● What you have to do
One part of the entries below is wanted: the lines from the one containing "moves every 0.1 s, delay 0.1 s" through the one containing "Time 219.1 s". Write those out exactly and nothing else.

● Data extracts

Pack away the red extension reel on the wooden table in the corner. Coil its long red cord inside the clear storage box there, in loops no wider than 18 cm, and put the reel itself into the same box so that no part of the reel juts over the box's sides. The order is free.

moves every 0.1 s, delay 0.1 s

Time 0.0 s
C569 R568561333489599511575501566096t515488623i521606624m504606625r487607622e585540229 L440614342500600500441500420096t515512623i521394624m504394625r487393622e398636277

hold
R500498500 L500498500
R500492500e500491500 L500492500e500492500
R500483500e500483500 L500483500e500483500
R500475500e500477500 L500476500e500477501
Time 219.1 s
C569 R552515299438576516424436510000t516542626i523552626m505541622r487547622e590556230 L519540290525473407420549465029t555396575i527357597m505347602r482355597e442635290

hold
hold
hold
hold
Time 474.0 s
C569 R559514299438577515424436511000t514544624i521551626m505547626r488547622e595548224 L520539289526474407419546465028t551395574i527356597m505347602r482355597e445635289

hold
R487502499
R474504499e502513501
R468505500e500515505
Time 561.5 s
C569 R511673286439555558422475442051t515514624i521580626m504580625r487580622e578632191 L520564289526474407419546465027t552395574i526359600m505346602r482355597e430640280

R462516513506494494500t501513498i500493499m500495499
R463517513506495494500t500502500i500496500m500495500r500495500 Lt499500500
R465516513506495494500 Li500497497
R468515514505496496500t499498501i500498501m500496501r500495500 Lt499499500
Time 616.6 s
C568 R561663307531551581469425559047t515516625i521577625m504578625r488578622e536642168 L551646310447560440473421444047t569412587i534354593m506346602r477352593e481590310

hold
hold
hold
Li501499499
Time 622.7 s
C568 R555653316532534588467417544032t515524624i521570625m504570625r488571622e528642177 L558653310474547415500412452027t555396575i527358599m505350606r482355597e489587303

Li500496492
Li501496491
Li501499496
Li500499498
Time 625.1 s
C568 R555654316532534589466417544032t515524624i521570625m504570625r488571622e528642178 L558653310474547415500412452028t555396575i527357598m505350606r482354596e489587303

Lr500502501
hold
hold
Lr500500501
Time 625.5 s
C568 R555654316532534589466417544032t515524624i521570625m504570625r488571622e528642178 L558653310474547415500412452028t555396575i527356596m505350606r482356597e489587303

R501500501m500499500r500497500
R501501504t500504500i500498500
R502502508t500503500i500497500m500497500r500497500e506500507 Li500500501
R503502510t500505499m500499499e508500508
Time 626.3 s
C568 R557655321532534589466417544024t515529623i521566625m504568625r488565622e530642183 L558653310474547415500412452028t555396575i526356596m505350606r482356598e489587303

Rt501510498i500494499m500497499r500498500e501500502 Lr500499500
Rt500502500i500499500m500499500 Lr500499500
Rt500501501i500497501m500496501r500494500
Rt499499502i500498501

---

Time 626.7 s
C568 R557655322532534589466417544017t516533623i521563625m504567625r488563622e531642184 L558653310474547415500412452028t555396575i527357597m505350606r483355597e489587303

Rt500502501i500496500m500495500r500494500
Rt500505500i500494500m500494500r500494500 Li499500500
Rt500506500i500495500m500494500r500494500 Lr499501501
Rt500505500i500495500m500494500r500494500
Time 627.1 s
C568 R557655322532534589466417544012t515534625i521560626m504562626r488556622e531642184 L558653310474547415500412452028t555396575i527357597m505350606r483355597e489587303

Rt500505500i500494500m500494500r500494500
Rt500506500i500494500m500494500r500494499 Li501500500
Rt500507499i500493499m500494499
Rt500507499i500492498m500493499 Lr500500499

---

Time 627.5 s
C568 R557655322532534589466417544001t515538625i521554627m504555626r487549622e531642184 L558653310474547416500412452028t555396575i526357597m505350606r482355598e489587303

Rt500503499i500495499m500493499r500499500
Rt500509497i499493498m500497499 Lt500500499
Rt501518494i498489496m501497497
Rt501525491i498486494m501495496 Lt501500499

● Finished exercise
moves every 0.1 s, delay 0.1 s

Time 0.0 s
C569 R568561333489599511575501566096t515488623i521606624m504606625r487607622e585540229 L440614342500600500441500420096t515512623i521394624m504394625r487393622e398636277

hold
R500498500 L500498500
R500492500e500491500 L500492500e500492500
R500483500e500483500 L500483500e500483500
R500475500e500477500 L500476500e500477501
Time 219.1 s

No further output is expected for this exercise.